Pushdown optimization should be manually disabled in versions 23.10.0 through 23.10.4. If left on, it can lead to various issues including server crashes and high memory use.

To disable it manually, edit the SciDB config file to include the line:

enable-optimize-pushdown=0

It is disabled by default in SciDB 23.10.5.

Avoid curl 8.6 in HTTP API clients

Versions affected: SciDB 21.x–

There is a bug in version 8.6 of the “curl” library that causes HTTP clients to fail with this error when connecting to SciDB’s Client API over HTTPS:

curl: (56) OpenSSL SSL_read: SSL_ERROR_SYSCALL, errno 0

(See SDB-8459 for details.)

A fix for this bug was merged into the curl source code on GitHub within days of the ship date of curl 8.6; however, it hasn’t been included in a curl release so far (as of 2023-03-21). The fix should be included in curl 8.7 whenever that gets released.
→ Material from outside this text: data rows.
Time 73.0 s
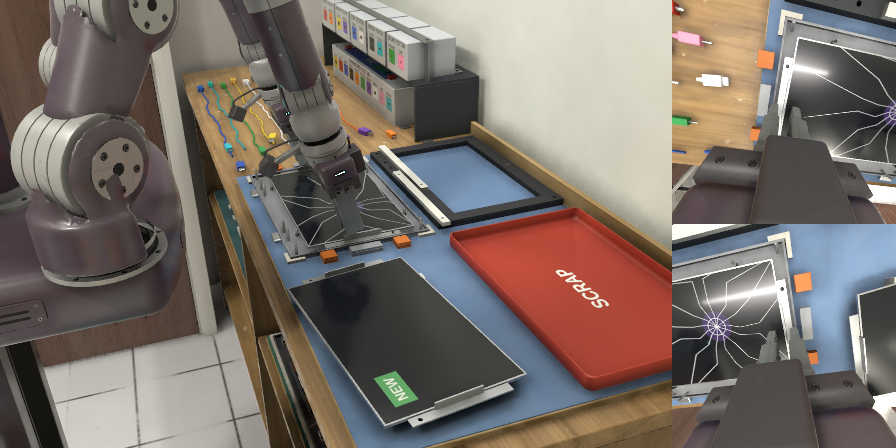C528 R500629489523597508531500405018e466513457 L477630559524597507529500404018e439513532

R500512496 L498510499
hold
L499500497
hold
If you have a client using curl 8.6, you should upgrade to curl 8.7 if available; if not, downgrade to curl 8.5.

You should instruct package managers and dependency frameworks (aptitude, conda, dnf, yum, etc.) to exclude version 8.6 when installing curl/libcurl.

Patch History

Patch notes for SciDB 23.10.8

Release date: July 18, 2024

SciDB SHA: 11b236b

Changes include:

Patch notes for SciDB 23.10.7

Release date: June 12, 2024

SciDB SHA: 0769f38

Changes include:

Patch notes for SciDB 23.10.6

Release date: April 29, 2024

SciDB SHA: cc615d4

Changes include:

Patch notes for SciDB 23.10.5

Release date: March 27, 2024

SciDB SHA: 56b2ad5

Changes include:

Patch notes for SciDB 23.10.4

Release date: March 6, 2024

SciDB SHA: bf30ffc

Fixes include:

Patch notes for SciDB 23.10.3

Release date: February 14, 2024

SciDB SHA: 1a41e7e

Major changes:

  • https://paradigm4.atlassian.net/browse/SDB-8360

    • The namespaces library is always loaded by default. load_library('namespaces') still works, but does nothing.

    • You can now start up scidb directly in security=password mode — you no longer have to start it in trust mode, load the namespaces library, and restart in password mode.
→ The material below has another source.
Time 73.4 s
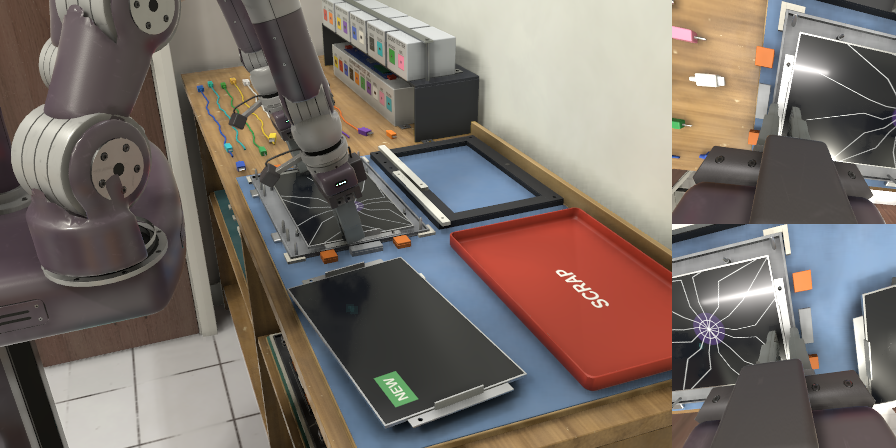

    • The old security=trust mode is deprecated.

Other fixes include:

Patch notes for SciDB 23.10.2

This release was rejected and should not be used.

Release date: January 29, 2024

SciDB SHA: 2603c1c

Patch notes for SciDB 23.10.1

Release date: November 21, 2023

SciDB SHA: 3fb47aa

Fixes include:


Release Notes for SciDB 23.10.0

Release date: October 31, 2023

SciDB commit SHA: 5d0895e

These release notes apply to version 23.10.0 of SciDB; they cover all features and changes since version 21.8.

Release notes for version 21.8 cover all features and changes since version 20.10 and can be found here.

Supported Operating Systems

SciDB 23.5 supports the following operating systems:

  • RedHat8

  • Rocky8

Support for CentOS7 and RedHat7 has been discontinued in this release.

SciDB Features and Changes

HTTP API

SciDB now has an HTTP/HTTPS interface allowing full querying and data transfer support. When SciDB has security mode enabled, only secure HTTPS connections are allowed and you must configure an X.509 certificate to enable the new interface. See https://paradigm4.atlassian.net/wiki/spaces/scidb/pages/3395882601 for instructions.

Log file rotation behavior and new log file location

In previous versions, log files were written to each instance’s data directory. Now, by default, they are in a logs/ subdirectory of the data directory (i.e. ${base_path}/${server_number}/${instance_number}/logs/scidb.log), where ${base_path} is defined in the configuration file).

The log configuration file is now named log4cxx-conf.xml instead of log4cxx.properties; it uses an XML configuration format. See the XML examples on https://logging.apache.org/log4cxx/latest_stable/configuration-samples.html for guidance with using these settings.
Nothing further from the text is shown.